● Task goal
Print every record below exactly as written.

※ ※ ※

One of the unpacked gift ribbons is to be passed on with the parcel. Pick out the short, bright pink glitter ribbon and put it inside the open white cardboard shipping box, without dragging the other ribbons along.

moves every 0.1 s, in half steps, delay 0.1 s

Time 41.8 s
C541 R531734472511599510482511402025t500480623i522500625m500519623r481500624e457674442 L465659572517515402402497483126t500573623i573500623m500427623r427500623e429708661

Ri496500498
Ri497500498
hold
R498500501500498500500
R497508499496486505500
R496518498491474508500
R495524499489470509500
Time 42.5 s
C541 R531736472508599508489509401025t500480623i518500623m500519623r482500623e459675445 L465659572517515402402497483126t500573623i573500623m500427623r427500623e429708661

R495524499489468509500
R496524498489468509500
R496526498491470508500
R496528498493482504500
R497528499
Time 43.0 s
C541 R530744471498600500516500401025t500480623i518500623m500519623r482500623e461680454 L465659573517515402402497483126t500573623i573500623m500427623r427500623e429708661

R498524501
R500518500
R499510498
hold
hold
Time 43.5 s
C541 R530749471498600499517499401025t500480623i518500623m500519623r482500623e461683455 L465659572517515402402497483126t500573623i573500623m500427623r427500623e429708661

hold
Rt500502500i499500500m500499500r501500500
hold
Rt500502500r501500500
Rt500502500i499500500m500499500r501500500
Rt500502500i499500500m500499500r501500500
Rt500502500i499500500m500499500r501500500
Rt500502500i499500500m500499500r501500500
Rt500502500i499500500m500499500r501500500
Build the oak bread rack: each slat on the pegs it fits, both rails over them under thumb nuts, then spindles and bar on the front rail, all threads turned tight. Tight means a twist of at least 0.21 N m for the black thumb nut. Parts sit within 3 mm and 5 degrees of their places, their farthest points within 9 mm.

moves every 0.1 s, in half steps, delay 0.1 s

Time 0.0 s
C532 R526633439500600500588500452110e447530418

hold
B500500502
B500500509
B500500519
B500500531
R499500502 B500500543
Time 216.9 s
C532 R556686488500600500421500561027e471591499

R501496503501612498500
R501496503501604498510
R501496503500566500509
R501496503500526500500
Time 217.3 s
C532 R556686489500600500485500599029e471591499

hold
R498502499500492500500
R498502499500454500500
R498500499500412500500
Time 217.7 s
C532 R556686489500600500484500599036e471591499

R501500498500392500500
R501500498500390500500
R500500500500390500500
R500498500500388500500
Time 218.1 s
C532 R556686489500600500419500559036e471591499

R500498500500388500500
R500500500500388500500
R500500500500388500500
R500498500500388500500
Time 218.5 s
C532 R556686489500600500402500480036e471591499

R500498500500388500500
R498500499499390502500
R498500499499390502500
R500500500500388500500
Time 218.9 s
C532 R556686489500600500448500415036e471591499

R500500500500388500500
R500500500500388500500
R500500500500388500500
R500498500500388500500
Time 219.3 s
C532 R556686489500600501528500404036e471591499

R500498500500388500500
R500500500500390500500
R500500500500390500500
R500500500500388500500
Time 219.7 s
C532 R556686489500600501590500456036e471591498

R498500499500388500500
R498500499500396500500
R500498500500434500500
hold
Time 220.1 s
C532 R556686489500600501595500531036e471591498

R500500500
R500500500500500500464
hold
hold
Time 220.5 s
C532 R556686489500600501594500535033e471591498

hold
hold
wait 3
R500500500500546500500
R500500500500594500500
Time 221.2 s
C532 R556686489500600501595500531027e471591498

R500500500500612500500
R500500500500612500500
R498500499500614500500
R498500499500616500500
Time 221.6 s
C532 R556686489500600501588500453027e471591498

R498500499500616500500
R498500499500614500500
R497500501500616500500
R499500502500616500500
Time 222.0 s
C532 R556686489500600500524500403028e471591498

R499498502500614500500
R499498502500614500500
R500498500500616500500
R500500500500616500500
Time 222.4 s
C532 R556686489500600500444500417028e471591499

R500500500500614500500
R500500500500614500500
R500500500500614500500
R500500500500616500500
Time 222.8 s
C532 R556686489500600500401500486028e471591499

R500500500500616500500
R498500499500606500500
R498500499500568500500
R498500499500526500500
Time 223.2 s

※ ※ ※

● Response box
One of the unpacked gift ribbons is to be passed on with the parcel. Pick out the short, bright pink glitter ribbon and put it inside the open white cardboard shipping box, without dragging the other ribbons along.

moves every 0.1 s, in half steps, delay 0.1 s

Time 41.8 s
C541 R531734472511599510482511402025t500480623i522500625m500519623r481500624e457674442 L465659572517515402402497483126t500573623i573500623m500427623r427500623e429708661

Ri496500498
Ri497500498
hold
R498500501500498500500
R497508499496486505500
R496518498491474508500
R495524499489470509500
Time 42.5 s
C541 R531736472508599508489509401025t500480623i518500623m500519623r482500623e459675445 L465659572517515402402497483126t500573623i573500623m500427623r427500623e429708661

R495524499489468509500
R496524498489468509500
R496526498491470508500
R496528498493482504500
R497528499
Time 43.0 s
C541 R530744471498600500516500401025t500480623i518500623m500519623r482500623e461680454 L465659573517515402402497483126t500573623i573500623m500427623r427500623e429708661

R498524501
R500518500
R499510498
hold
hold
Time 43.5 s
C541 R530749471498600499517499401025t500480623i518500623m500519623r482500623e461683455 L465659572517515402402497483126t500573623i573500623m500427623r427500623e429708661

hold
Rt500502500i499500500m500499500r501500500
hold
Rt500502500r501500500
Rt500502500i499500500m500499500r501500500
Rt500502500i499500500m500499500r501500500
Rt500502500i499500500m500499500r501500500
Rt500502500i499500500m500499500r501500500
Rt500502500i499500500m500499500r501500500
Build the oak bread rack: each slat on the pegs it fits, both rails over them under thumb nuts, then spindles and bar on the front rail, all threads turned tight. Tight means a twist of at least 0.21 N m for the black thumb nut. Parts sit within 3 mm and 5 degrees of their places, their farthest points within 9 mm.

moves every 0.1 s, in half steps, delay 0.1 s

Time 0.0 s
C532 R526633439500600500588500452110e447530418

hold
B500500502
B500500509
B500500519
B500500531
R499500502 B500500543
Time 216.9 s
C532 R556686488500600500421500561027e471591499

R501496503501612498500
R501496503501604498510
R501496503500566500509
R501496503500526500500
Time 217.3 s
C532 R556686489500600500485500599029e471591499

hold
R498502499500492500500
R498502499500454500500
R498500499500412500500
Time 217.7 s
C532 R556686489500600500484500599036e471591499

R501500498500392500500
R501500498500390500500
R500500500500390500500
R500498500500388500500
Time 218.1 s
C532 R556686489500600500419500559036e471591499

R500498500500388500500
R500500500500388500500
R500500500500388500500
R500498500500388500500
Time 218.5 s
C532 R556686489500600500402500480036e471591499

R500498500500388500500
R498500499499390502500
R498500499499390502500
R500500500500388500500
Time 218.9 s
C532 R556686489500600500448500415036e471591499

R500500500500388500500
R500500500500388500500
R500500500500388500500
R500498500500388500500
Time 219.3 s
C532 R556686489500600501528500404036e471591499

R500498500500388500500
R500500500500390500500
R500500500500390500500
R500500500500388500500
Time 219.7 s
C532 R556686489500600501590500456036e471591498

R498500499500388500500
R498500499500396500500
R500498500500434500500
hold
Time 220.1 s
C532 R556686489500600501595500531036e471591498

R500500500
R500500500500500500464
hold
hold
Time 220.5 s
C532 R556686489500600501594500535033e471591498

hold
hold
wait 3
R500500500500546500500
R500500500500594500500
Time 221.2 s
C532 R556686489500600501595500531027e471591498

R500500500500612500500
R500500500500612500500
R498500499500614500500
R498500499500616500500
Time 221.6 s
C532 R556686489500600501588500453027e471591498

R498500499500616500500
R498500499500614500500
R497500501500616500500
R499500502500616500500
Time 222.0 s
C532 R556686489500600500524500403028e471591498

R499498502500614500500
R499498502500614500500
R500498500500616500500
R500500500500616500500
Time 222.4 s
C532 R556686489500600500444500417028e471591499

R500500500500614500500
R500500500500614500500
R500500500500614500500
R500500500500616500500
Time 222.8 s
C532 R556686489500600500401500486028e471591499

R500500500500616500500
R498500499500606500500
R498500499500568500500
R498500499500526500500
Time 223.2 s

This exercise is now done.